Sorry guys, I thought the thread had gone dormant, and haven't looked in for a while.
(There are some serious distractions atm...)
What happened to the ceramic IC (U15 I think)? It's looks like it has modeling cement all over it.
Yes, the metal lid is a little corroded.
It's a 6844 DMA controller, and used for disk I/O.
I've left it out and it makes no difference in or out. It shouldn't be needed just to get a clear video screen with the monitor prompt.
Not sure at what point you took the pictures of the board, it appears dusty. Did you clean it and did you contact cleaned the sockets and re-seated the ICs?
It does look a little worse in the photos than it is.
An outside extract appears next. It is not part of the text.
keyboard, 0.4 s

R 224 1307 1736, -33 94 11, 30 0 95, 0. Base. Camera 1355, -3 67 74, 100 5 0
It's been brushed down and washed with IPA.
As I've replaced just about all the IC's that appear to be required for basic video operation, they have been reseated. The socket pins have oxidation where they are exposed, but clean where they contact the IC pins.
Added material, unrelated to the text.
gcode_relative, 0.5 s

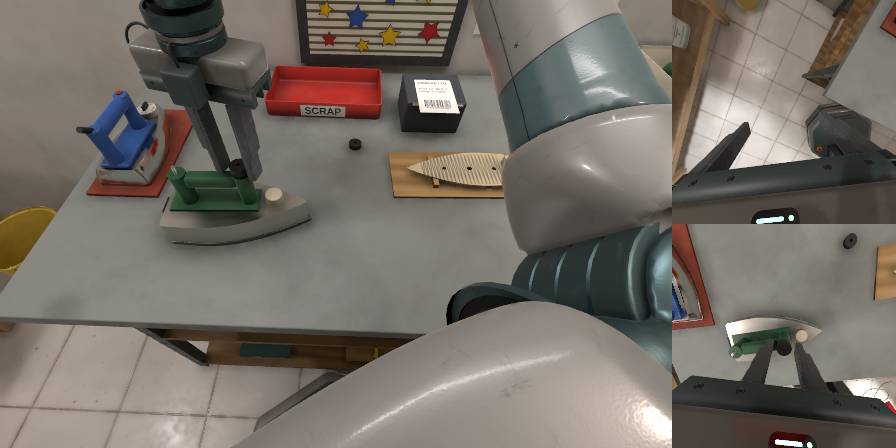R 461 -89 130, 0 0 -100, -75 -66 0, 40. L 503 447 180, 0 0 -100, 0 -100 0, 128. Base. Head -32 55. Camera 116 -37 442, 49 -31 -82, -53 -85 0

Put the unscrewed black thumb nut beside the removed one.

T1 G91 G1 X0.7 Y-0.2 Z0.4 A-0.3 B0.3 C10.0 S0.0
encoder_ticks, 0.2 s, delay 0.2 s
Which PAL read correctly and which do you only suspect did?
How do you know?
Can you provide those dumps so we can perhaps see if they make sense for address decoding?
I'm 99.9% sure of the address decoder PAL (U32) because it's outputs are chip select signals, and they match the memory map given in the documentation.
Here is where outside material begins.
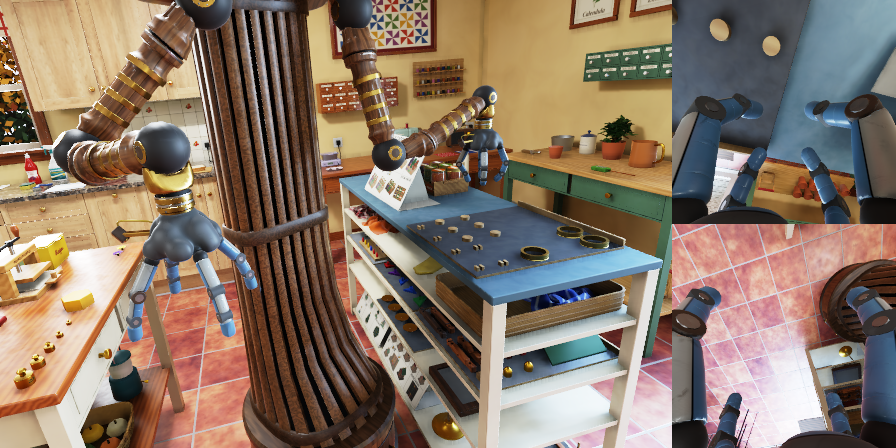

With the other PAL (40), it's much harder to tell, but I have no reason to believe it's not also good. Because:-
* U32 is good
* It's contents seem to be some orderly patterns of values
* These chips are robust TTL, programmed by burning metallic fuses.
Unlike more delicate MOS devices, or EPROMs that do eventually leak away the charges used to store the data.
Here are the PAL dumps:-
U32:
https://pastebin.com/k7SLcLCqU40:
https://pastebin.com/XeirNesjThe pin dumps at the end of these are probably the most useful parts.
I plan to do some more signal inspections with a CRO, but my next plan of attack is to come up with a ROM emulator using RAM.
With this I can store short test programs into the RAM, and have the processor run them as if from the ROM.
Starting out testing very basic things such as just the CPU, and then individual devices, building up to more complex subsystems such as the dynamic RAM, and the video. This should be much more orderly and systematic than using the monitor ROM which assumes all subsystems are operational.
Part of developing the ROM emulator will need a working system to test it on, and I have a Tandy CoCo to use for that, but it's not working either. (having a bad run with 6809 based systems atm!) I've just bought another CoCo, so I'm about to see if that works (seller said it had issues), and maybe use it to get the first CoCo going.